This redesigned egg carton has been making the rounds on a couple design blogs and magazines. It comes from design student Gil Rodrigues, who reimagines the familiar eggcrate as a dramatic unfolding, snail shell-like container. Designed to hold a half dozen eggs, the wheel saves fridge space and protects each egg in its own little pyramid. It’s architecture for your refrigerator. And the perfect complement to a cheese wheel. Two very different things immediately came to mind when I saw this project. One similar in form and one similar in concept.
First up, this pedestrian bridge in London spanning the inlet of the Grand Union Canal at Paddington Basin. The aim of designers Heatherwick studio “was to make the movement the extraordinary aspect of the bridge.” Like the eggcrate, the design transforms a normal functional object into something more, something beautiful and sculptural. Rather than merely pivoting on a single point, Heatherwick’s hydraulic bridge curls up to allow boats to pass by.
The other thing that came to mind are another redesign of an everyday kitchen item most of us probably take for granted. These clever tea-bags come from product designer Naoto Fukasawa, whose designs “affect the unconscious realm,” according to Muji art director Kenya Hara, “so that people using things he’s designed are hardly aware of design’s function.” Able to tap into our previous experiences and memories, Fukasawa exploits unconscious habits and desires to create objects that feel almost inevitable.

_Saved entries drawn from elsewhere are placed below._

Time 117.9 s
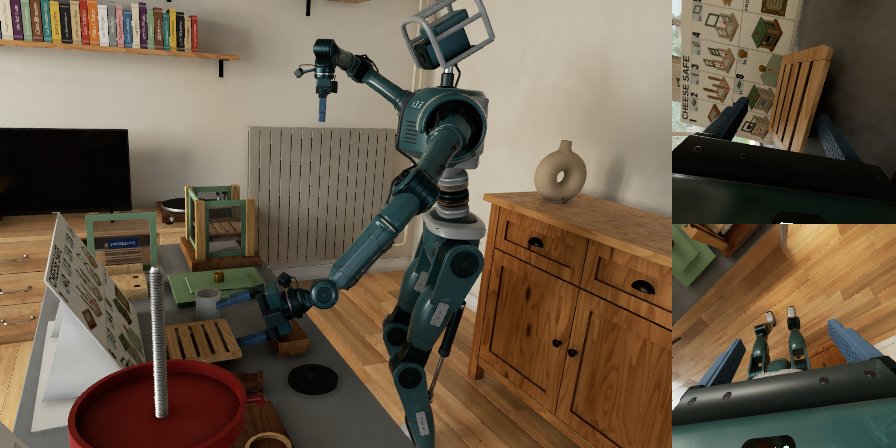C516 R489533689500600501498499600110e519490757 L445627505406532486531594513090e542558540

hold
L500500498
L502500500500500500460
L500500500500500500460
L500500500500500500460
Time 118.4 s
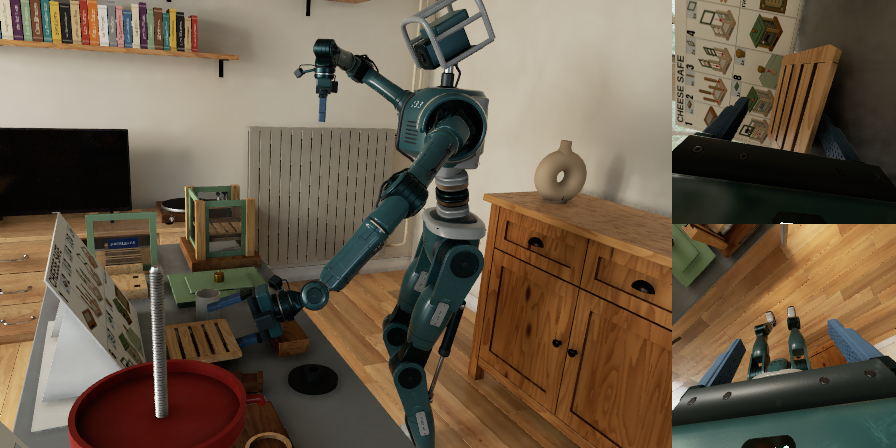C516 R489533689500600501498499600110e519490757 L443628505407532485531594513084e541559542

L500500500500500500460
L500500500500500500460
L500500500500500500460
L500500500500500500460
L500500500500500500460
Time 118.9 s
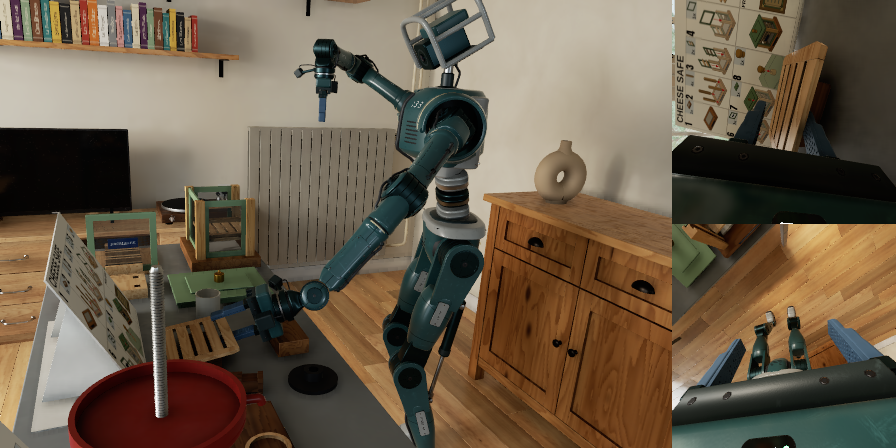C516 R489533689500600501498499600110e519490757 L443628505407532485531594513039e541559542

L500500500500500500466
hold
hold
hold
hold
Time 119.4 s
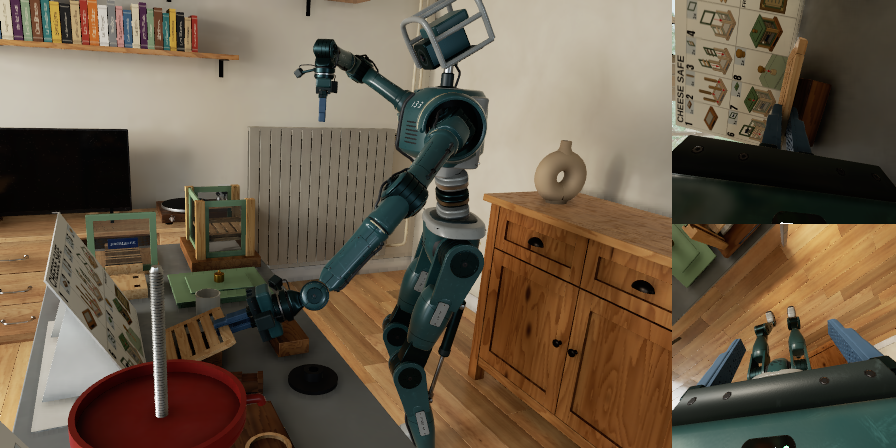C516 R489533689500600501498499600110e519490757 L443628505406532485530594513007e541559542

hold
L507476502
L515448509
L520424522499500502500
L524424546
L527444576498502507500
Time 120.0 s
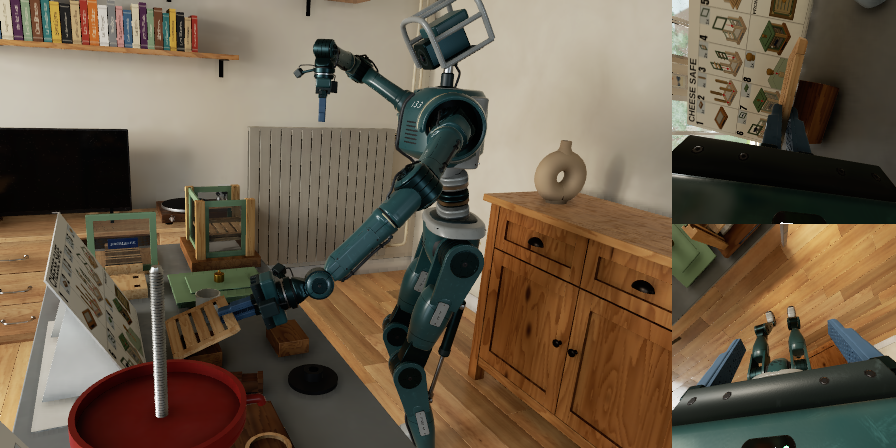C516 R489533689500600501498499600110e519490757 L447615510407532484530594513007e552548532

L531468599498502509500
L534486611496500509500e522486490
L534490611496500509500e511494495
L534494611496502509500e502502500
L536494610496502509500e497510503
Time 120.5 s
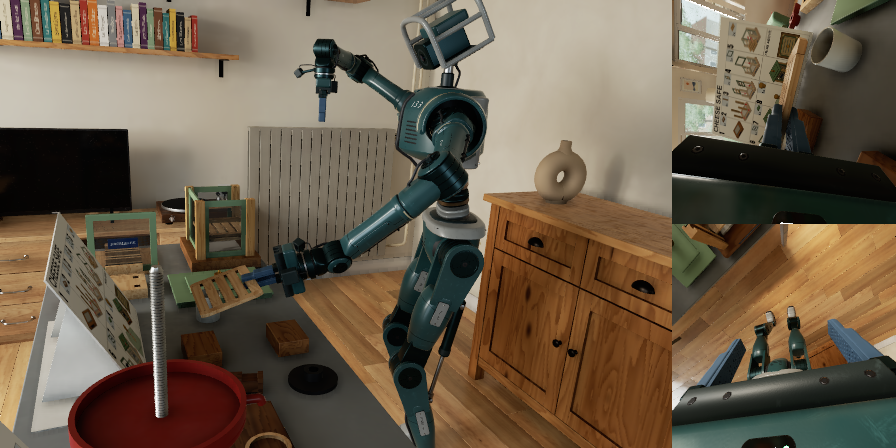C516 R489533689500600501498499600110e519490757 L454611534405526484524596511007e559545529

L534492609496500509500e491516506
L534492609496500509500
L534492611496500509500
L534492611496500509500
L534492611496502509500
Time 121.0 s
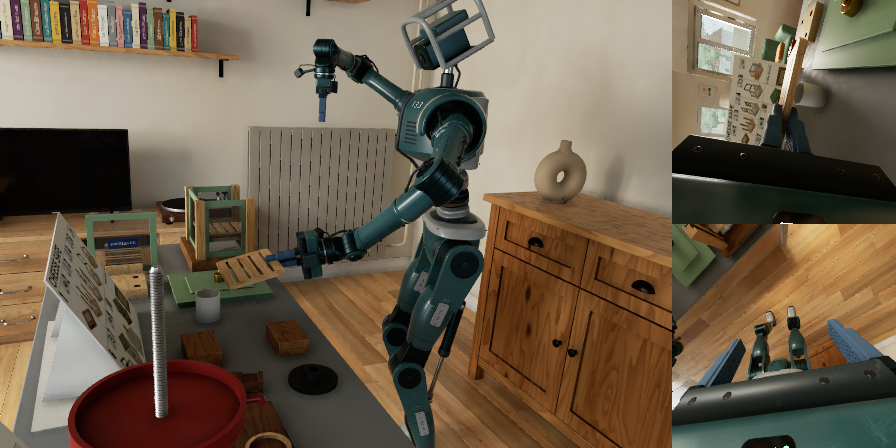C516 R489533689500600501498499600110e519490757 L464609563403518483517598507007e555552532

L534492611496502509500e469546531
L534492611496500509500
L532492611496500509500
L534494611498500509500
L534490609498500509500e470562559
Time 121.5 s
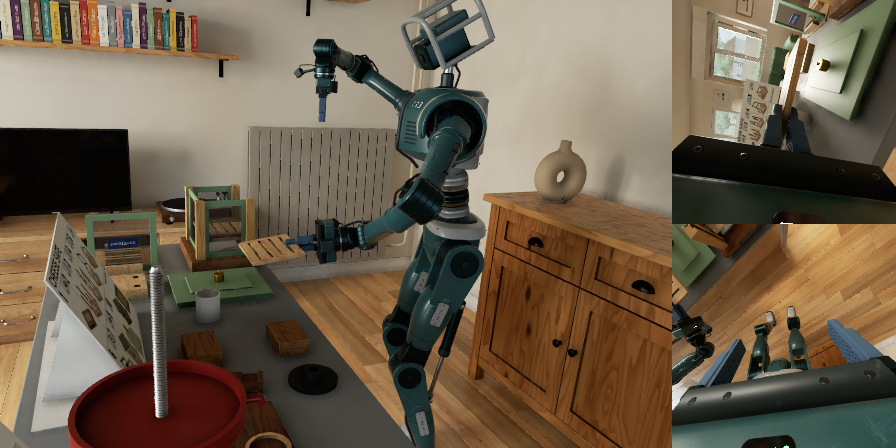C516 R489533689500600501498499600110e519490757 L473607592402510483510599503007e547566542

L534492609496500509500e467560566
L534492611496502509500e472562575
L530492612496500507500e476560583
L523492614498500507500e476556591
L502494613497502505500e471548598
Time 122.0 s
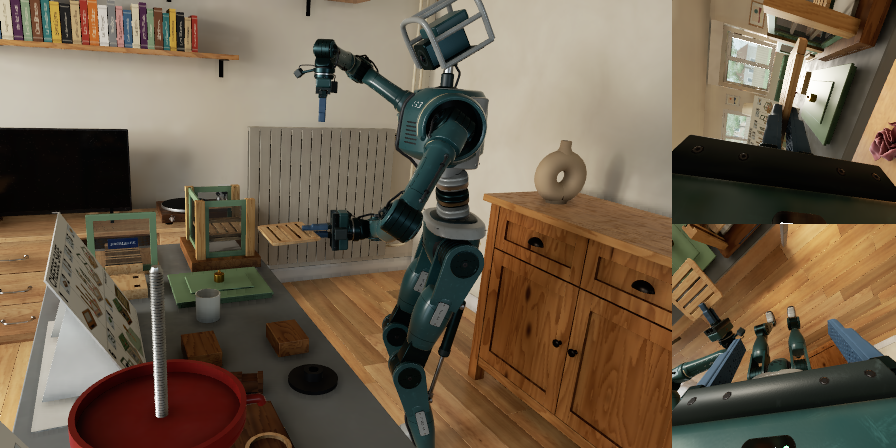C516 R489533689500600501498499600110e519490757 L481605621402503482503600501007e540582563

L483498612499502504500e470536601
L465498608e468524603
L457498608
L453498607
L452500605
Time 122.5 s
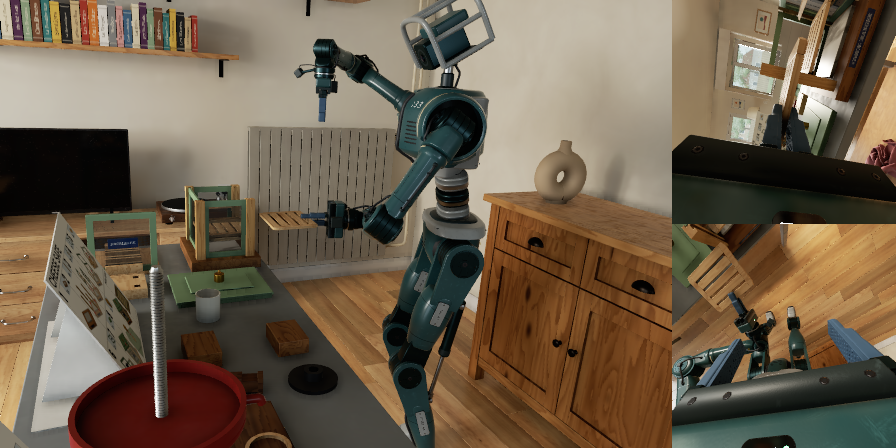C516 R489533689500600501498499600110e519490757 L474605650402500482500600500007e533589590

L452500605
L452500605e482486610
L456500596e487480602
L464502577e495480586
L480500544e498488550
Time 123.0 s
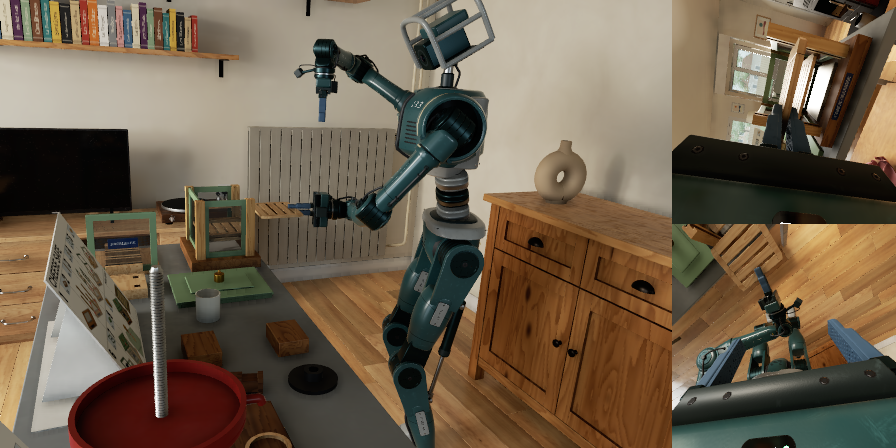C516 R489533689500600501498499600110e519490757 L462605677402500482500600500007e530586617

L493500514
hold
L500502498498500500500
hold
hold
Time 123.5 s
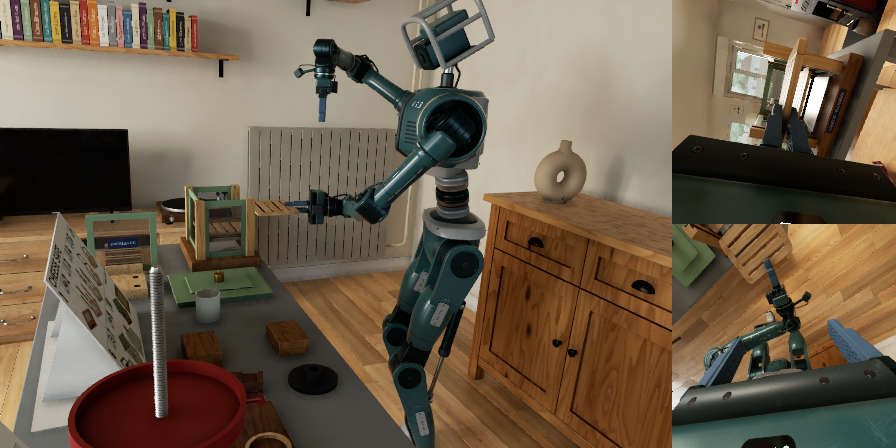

The innovation to his first teabag design is subtle but profound: a simple brown ring at the end of the string, colored to match properly brewed tea. The ring isn’t intended as an explicit instruction, but something that might be used as a relative measure as the user gradually becomes aware of it: “I like my tea a little lighter than the ring.” The ring also acts as a form of packaging of the bag. Another of Fukasawa’s designs is a little more playful:
The teabag marionette is a natural response to the bobbing motion a lot of people make when brewing their favorite cuppa. This is precisely the type of unconscious behavior that Fukasawa so skillfully explores. Why not transform the ritual in a full-on performance? It’s perfect for tea time or "Howdy Doody" time.